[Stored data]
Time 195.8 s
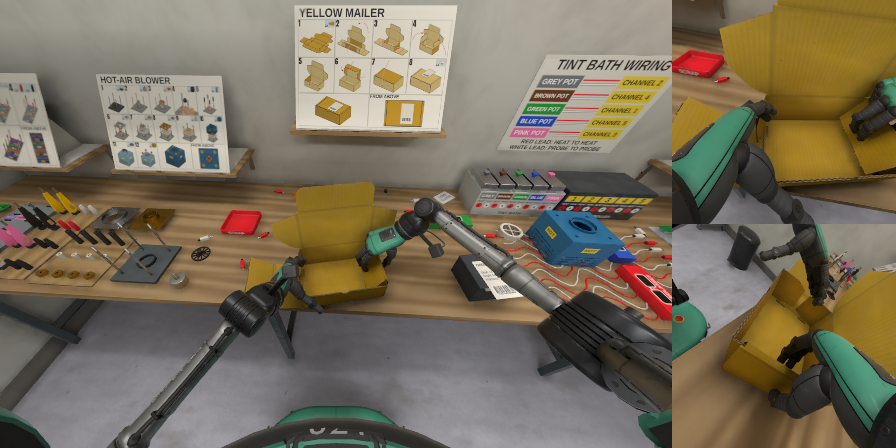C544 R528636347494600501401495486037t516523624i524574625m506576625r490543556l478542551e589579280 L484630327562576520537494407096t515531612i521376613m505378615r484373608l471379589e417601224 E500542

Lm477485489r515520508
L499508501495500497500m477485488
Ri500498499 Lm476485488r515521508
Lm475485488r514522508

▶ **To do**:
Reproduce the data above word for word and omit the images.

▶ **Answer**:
Time 195.8 s
C544 R528636347494600501401495486037t516523624i524574625m506576625r490543556l478542551e589579280 L484630327562576520537494407096t515531612i521376613m505378615r484373608l471379589e417601224 E500542

Lm477485489r515520508
L499508501495500497500m477485488
Ri500498499 Lm476485488r515521508
Lm475485488r514522508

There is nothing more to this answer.